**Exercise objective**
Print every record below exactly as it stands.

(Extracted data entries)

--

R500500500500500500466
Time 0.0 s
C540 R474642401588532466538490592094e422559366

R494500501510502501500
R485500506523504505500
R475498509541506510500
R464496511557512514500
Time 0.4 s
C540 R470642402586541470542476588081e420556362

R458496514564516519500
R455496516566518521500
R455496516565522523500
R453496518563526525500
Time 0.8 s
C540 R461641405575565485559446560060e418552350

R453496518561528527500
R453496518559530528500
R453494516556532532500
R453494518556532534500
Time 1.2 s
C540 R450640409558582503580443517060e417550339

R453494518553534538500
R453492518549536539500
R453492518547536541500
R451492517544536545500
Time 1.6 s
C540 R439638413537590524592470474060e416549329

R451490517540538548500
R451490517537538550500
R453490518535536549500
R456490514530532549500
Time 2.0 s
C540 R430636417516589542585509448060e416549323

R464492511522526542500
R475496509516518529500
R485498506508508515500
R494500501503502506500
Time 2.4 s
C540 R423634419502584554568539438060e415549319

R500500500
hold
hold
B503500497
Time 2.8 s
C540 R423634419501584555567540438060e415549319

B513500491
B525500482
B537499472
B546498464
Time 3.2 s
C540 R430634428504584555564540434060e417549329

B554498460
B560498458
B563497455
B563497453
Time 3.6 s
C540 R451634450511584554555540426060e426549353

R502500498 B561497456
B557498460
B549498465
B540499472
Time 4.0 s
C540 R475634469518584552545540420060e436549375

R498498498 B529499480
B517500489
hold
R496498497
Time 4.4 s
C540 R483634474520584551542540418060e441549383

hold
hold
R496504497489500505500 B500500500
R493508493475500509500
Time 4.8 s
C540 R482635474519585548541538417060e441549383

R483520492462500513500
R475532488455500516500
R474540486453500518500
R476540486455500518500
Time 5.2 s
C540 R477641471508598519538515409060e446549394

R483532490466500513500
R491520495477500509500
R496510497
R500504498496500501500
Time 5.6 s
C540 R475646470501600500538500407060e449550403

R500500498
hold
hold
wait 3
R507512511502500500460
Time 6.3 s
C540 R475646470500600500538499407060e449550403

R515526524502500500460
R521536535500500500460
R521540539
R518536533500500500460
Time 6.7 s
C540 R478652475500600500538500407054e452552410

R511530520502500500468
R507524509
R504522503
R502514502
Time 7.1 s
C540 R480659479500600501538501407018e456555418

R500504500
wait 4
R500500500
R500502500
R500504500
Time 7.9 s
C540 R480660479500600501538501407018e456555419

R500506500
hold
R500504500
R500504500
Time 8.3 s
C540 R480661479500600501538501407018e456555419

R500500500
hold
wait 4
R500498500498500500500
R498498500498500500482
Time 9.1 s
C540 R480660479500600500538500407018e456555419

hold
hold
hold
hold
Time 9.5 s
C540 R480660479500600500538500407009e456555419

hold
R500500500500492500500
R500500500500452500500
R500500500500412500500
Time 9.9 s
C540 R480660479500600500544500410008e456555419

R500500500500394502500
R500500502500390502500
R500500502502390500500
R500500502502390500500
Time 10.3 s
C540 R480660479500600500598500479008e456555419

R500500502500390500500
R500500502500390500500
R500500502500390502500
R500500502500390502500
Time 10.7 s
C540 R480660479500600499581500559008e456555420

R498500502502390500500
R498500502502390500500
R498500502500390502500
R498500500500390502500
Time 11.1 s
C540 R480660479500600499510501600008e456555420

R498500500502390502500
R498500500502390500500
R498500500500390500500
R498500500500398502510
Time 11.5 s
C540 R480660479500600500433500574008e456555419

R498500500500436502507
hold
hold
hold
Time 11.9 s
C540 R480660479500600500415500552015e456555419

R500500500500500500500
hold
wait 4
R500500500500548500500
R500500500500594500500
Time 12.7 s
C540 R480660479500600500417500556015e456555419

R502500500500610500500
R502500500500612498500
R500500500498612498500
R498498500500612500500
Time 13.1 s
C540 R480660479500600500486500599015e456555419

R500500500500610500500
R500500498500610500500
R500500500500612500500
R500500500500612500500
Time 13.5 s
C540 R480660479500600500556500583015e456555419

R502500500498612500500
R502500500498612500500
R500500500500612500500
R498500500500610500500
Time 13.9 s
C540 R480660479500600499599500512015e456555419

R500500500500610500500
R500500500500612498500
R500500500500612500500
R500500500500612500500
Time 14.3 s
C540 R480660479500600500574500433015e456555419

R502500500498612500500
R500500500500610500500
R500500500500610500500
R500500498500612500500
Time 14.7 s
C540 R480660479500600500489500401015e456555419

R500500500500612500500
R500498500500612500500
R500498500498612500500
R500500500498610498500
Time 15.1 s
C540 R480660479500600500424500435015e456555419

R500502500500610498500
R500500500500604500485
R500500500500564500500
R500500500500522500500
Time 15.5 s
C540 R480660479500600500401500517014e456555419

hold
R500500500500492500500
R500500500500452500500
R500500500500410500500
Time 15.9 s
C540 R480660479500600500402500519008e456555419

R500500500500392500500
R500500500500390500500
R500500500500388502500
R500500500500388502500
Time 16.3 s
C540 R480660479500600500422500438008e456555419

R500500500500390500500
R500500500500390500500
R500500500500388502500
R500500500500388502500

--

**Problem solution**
R500500500500500500466
Time 0.0 s
C540 R474642401588532466538490592094e422559366

R494500501510502501500
R485500506523504505500
R475498509541506510500
R464496511557512514500
Time 0.4 s
C540 R470642402586541470542476588081e420556362

R458496514564516519500
R455496516566518521500
R455496516565522523500
R453496518563526525500
Time 0.8 s
C540 R461641405575565485559446560060e418552350

R453496518561528527500
R453496518559530528500
R453494516556532532500
R453494518556532534500
Time 1.2 s
C540 R450640409558582503580443517060e417550339

R453494518553534538500
R453492518549536539500
R453492518547536541500
R451492517544536545500
Time 1.6 s
C540 R439638413537590524592470474060e416549329

R451490517540538548500
R451490517537538550500
R453490518535536549500
R456490514530532549500
Time 2.0 s
C540 R430636417516589542585509448060e416549323

R464492511522526542500
R475496509516518529500
R485498506508508515500
R494500501503502506500
Time 2.4 s
C540 R423634419502584554568539438060e415549319

R500500500
hold
hold
B503500497
Time 2.8 s
C540 R423634419501584555567540438060e415549319

B513500491
B525500482
B537499472
B546498464
Time 3.2 s
C540 R430634428504584555564540434060e417549329

B554498460
B560498458
B563497455
B563497453
Time 3.6 s
C540 R451634450511584554555540426060e426549353

R502500498 B561497456
B557498460
B549498465
B540499472
Time 4.0 s
C540 R475634469518584552545540420060e436549375

R498498498 B529499480
B517500489
hold
R496498497
Time 4.4 s
C540 R483634474520584551542540418060e441549383

hold
hold
R496504497489500505500 B500500500
R493508493475500509500
Time 4.8 s
C540 R482635474519585548541538417060e441549383

R483520492462500513500
R475532488455500516500
R474540486453500518500
R476540486455500518500
Time 5.2 s
C540 R477641471508598519538515409060e446549394

R483532490466500513500
R491520495477500509500
R496510497
R500504498496500501500
Time 5.6 s
C540 R475646470501600500538500407060e449550403

R500500498
hold
hold
wait 3
R507512511502500500460
Time 6.3 s
C540 R475646470500600500538499407060e449550403

R515526524502500500460
R521536535500500500460
R521540539
R518536533500500500460
Time 6.7 s
C540 R478652475500600500538500407054e452552410

R511530520502500500468
R507524509
R504522503
R502514502
Time 7.1 s
C540 R480659479500600501538501407018e456555418

R500504500
wait 4
R500500500
R500502500
R500504500
Time 7.9 s
C540 R480660479500600501538501407018e456555419

R500506500
hold
R500504500
R500504500
Time 8.3 s
C540 R480661479500600501538501407018e456555419

R500500500
hold
wait 4
R500498500498500500500
R498498500498500500482
Time 9.1 s
C540 R480660479500600500538500407018e456555419

hold
hold
hold
hold
Time 9.5 s
C540 R480660479500600500538500407009e456555419

hold
R500500500500492500500
R500500500500452500500
R500500500500412500500
Time 9.9 s
C540 R480660479500600500544500410008e456555419

R500500500500394502500
R500500502500390502500
R500500502502390500500
R500500502502390500500
Time 10.3 s
C540 R480660479500600500598500479008e456555419

R500500502500390500500
R500500502500390500500
R500500502500390502500
R500500502500390502500
Time 10.7 s
C540 R480660479500600499581500559008e456555420

R498500502502390500500
R498500502502390500500
R498500502500390502500
R498500500500390502500
Time 11.1 s
C540 R480660479500600499510501600008e456555420

R498500500502390502500
R498500500502390500500
R498500500500390500500
R498500500500398502510
Time 11.5 s
C540 R480660479500600500433500574008e456555419

R498500500500436502507
hold
hold
hold
Time 11.9 s
C540 R480660479500600500415500552015e456555419

R500500500500500500500
hold
wait 4
R500500500500548500500
R500500500500594500500
Time 12.7 s
C540 R480660479500600500417500556015e456555419

R502500500500610500500
R502500500500612498500
R500500500498612498500
R498498500500612500500
Time 13.1 s
C540 R480660479500600500486500599015e456555419

R500500500500610500500
R500500498500610500500
R500500500500612500500
R500500500500612500500
Time 13.5 s
C540 R480660479500600500556500583015e456555419

R502500500498612500500
R502500500498612500500
R500500500500612500500
R498500500500610500500
Time 13.9 s
C540 R480660479500600499599500512015e456555419

R500500500500610500500
R500500500500612498500
R500500500500612500500
R500500500500612500500
Time 14.3 s
C540 R480660479500600500574500433015e456555419

R502500500498612500500
R500500500500610500500
R500500500500610500500
R500500498500612500500
Time 14.7 s
C540 R480660479500600500489500401015e456555419

R500500500500612500500
R500498500500612500500
R500498500498612500500
R500500500498610498500
Time 15.1 s
C540 R480660479500600500424500435015e456555419

R500502500500610498500
R500500500500604500485
R500500500500564500500
R500500500500522500500
Time 15.5 s
C540 R480660479500600500401500517014e456555419

hold
R500500500500492500500
R500500500500452500500
R500500500500410500500
Time 15.9 s
C540 R480660479500600500402500519008e456555419

R500500500500392500500
R500500500500390500500
R500500500500388502500
R500500500500388502500
Time 16.3 s
C540 R480660479500600500422500438008e456555419

R500500500500390500500
R500500500500390500500
R500500500500388502500
R500500500500388502500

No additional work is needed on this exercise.